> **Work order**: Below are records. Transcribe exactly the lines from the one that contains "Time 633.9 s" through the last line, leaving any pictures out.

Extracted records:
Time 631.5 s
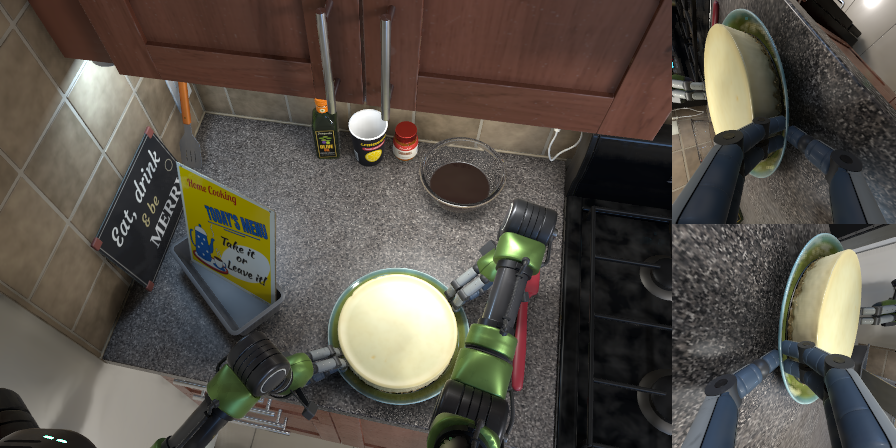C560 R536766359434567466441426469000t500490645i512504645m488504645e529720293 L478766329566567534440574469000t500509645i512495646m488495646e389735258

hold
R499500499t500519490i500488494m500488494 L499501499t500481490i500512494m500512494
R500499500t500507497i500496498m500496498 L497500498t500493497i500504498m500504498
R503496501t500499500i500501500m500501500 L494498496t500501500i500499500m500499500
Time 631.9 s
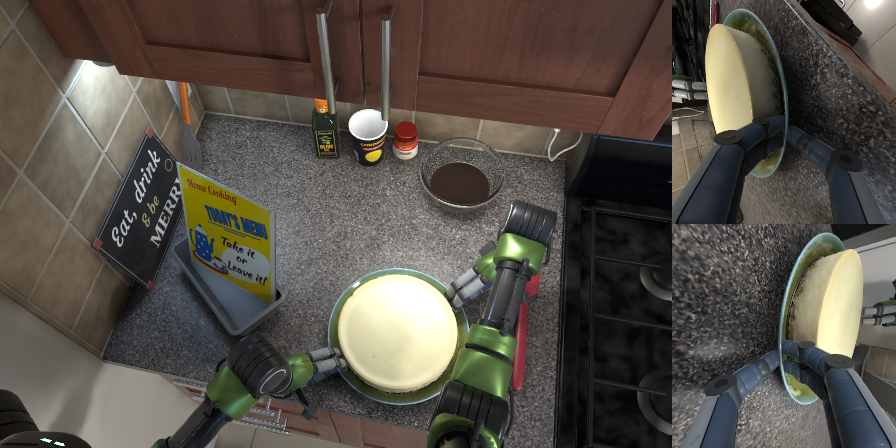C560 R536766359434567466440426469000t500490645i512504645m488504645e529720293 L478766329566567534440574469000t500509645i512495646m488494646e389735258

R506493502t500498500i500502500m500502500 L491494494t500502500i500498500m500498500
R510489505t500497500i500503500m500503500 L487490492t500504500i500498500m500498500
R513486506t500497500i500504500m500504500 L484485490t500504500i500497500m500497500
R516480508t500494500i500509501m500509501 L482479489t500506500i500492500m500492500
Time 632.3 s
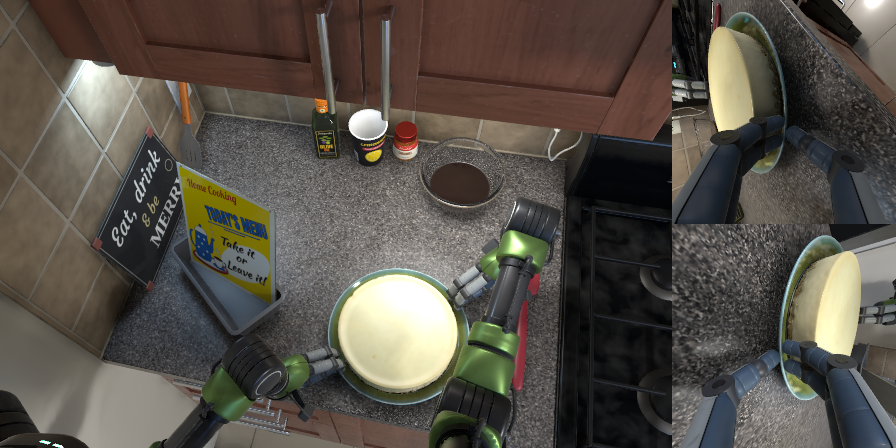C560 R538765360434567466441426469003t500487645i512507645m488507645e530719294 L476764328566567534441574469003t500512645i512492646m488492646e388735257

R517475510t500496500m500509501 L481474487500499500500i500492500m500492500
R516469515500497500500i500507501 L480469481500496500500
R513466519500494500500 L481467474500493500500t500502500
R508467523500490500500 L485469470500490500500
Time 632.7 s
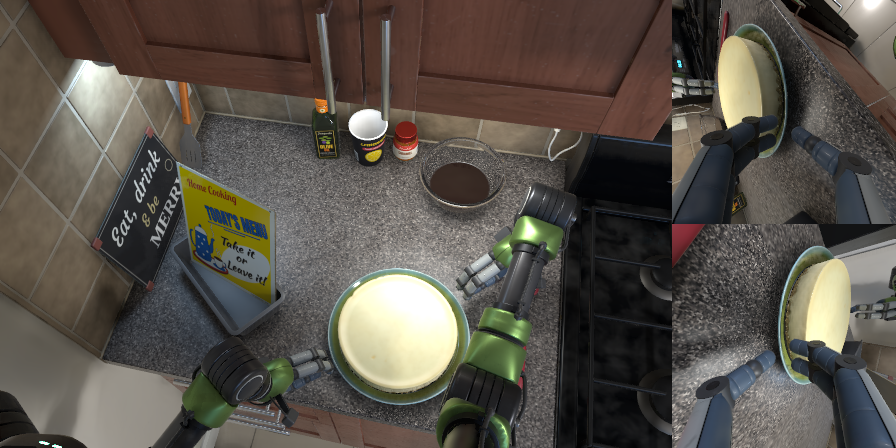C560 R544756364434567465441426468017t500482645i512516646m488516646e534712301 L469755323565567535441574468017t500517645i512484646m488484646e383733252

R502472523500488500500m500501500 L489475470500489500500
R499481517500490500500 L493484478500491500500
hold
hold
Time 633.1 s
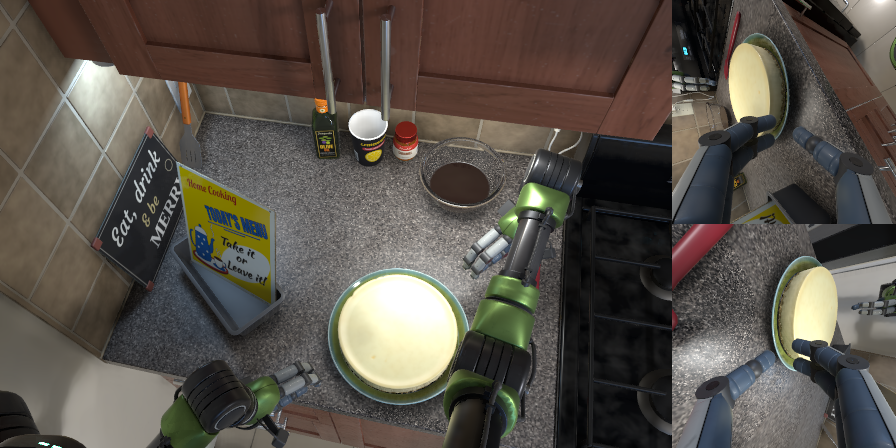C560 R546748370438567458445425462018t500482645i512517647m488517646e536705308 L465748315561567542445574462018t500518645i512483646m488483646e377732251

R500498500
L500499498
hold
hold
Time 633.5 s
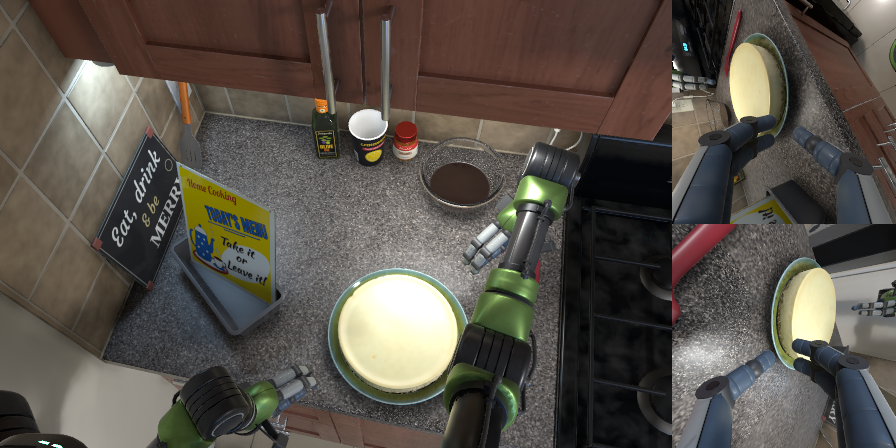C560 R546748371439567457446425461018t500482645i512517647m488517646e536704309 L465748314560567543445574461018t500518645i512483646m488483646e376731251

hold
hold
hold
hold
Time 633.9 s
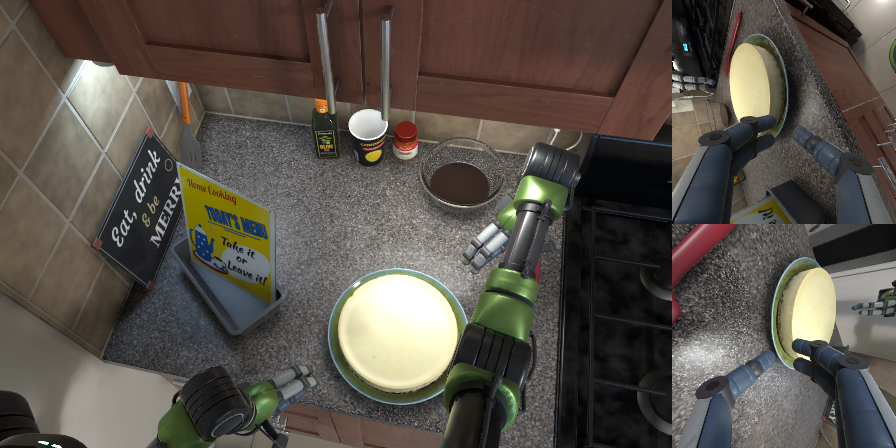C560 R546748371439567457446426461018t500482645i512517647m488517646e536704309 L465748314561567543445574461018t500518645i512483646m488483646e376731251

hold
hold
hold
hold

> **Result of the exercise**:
Time 633.9 s
C560 R546748371439567457446426461018t500482645i512517647m488517646e536704309 L465748314561567543445574461018t500518645i512483646m488483646e376731251

hold
hold
hold
hold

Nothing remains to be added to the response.